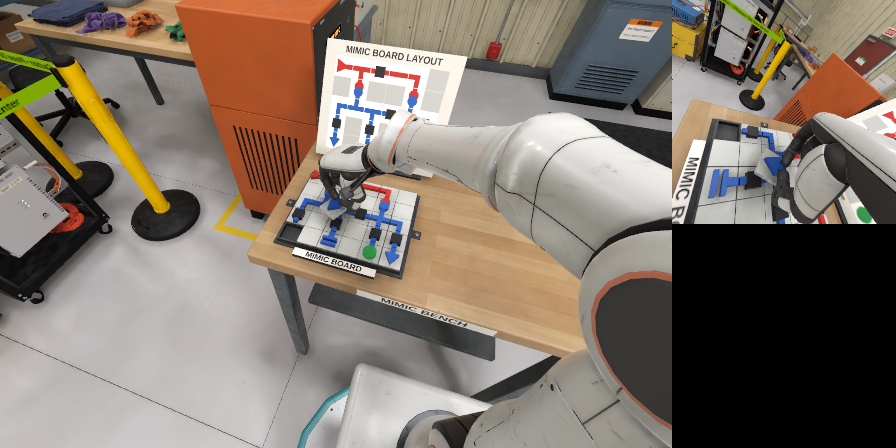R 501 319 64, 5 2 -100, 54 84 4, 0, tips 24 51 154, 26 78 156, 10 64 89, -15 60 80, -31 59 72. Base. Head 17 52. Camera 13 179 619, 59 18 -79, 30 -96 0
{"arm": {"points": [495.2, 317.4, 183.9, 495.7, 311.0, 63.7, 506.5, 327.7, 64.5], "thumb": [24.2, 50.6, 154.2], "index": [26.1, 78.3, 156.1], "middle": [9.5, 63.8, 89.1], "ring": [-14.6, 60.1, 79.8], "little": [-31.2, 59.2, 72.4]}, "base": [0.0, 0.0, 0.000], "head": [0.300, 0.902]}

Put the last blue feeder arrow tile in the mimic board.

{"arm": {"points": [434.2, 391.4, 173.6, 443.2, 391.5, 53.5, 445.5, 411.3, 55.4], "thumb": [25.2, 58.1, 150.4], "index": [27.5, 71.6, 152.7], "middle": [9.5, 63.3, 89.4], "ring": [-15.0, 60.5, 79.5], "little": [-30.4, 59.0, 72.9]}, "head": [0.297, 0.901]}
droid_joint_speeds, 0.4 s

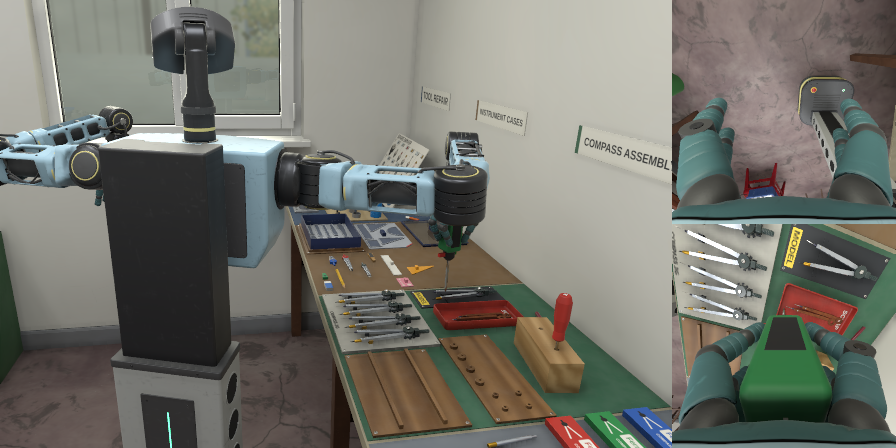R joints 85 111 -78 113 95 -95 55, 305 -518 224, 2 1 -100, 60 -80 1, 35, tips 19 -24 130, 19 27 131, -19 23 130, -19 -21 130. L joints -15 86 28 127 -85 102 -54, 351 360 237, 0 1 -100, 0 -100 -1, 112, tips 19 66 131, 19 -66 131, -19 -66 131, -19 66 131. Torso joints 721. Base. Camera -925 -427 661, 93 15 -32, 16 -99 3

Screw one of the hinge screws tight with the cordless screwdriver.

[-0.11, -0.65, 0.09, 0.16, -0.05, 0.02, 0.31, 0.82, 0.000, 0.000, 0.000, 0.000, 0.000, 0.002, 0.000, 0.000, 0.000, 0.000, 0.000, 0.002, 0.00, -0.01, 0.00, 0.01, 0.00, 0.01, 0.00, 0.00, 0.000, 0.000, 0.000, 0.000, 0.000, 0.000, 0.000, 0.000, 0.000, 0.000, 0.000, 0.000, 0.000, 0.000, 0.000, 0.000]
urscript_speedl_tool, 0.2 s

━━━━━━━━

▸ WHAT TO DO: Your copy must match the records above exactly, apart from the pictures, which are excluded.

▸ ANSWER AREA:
R 501 319 64, 5 2 -100, 54 84 4, 0, tips 24 51 154, 26 78 156, 10 64 89, -15 60 80, -31 59 72. Base. Head 17 52. Camera 13 179 619, 59 18 -79, 30 -96 0
{"arm": {"points": [495.2, 317.4, 183.9, 495.7, 311.0, 63.7, 506.5, 327.7, 64.5], "thumb": [24.2, 50.6, 154.2], "index": [26.1, 78.3, 156.1], "middle": [9.5, 63.8, 89.1], "ring": [-14.6, 60.1, 79.8], "little": [-31.2, 59.2, 72.4]}, "base": [0.0, 0.0, 0.000], "head": [0.300, 0.902]}

Put the last blue feeder arrow tile in the mimic board.

{"arm": {"points": [434.2, 391.4, 173.6, 443.2, 391.5, 53.5, 445.5, 411.3, 55.4], "thumb": [25.2, 58.1, 150.4], "index": [27.5, 71.6, 152.7], "middle": [9.5, 63.3, 89.4], "ring": [-15.0, 60.5, 79.5], "little": [-30.4, 59.0, 72.9]}, "head": [0.297, 0.901]}
droid_joint_speeds, 0.4 s

R joints 85 111 -78 113 95 -95 55, 305 -518 224, 2 1 -100, 60 -80 1, 35, tips 19 -24 130, 19 27 131, -19 23 130, -19 -21 130. L joints -15 86 28 127 -85 102 -54, 351 360 237, 0 1 -100, 0 -100 -1, 112, tips 19 66 131, 19 -66 131, -19 -66 131, -19 66 131. Torso joints 721. Base. Camera -925 -427 661, 93 15 -32, 16 -99 3

Screw one of the hinge screws tight with the cordless screwdriver.

[-0.11, -0.65, 0.09, 0.16, -0.05, 0.02, 0.31, 0.82, 0.000, 0.000, 0.000, 0.000, 0.000, 0.002, 0.000, 0.000, 0.000, 0.000, 0.000, 0.002, 0.00, -0.01, 0.00, 0.01, 0.00, 0.01, 0.00, 0.00, 0.000, 0.000, 0.000, 0.000, 0.000, 0.000, 0.000, 0.000, 0.000, 0.000, 0.000, 0.000, 0.000, 0.000, 0.000, 0.000]
urscript_speedl_tool, 0.2 s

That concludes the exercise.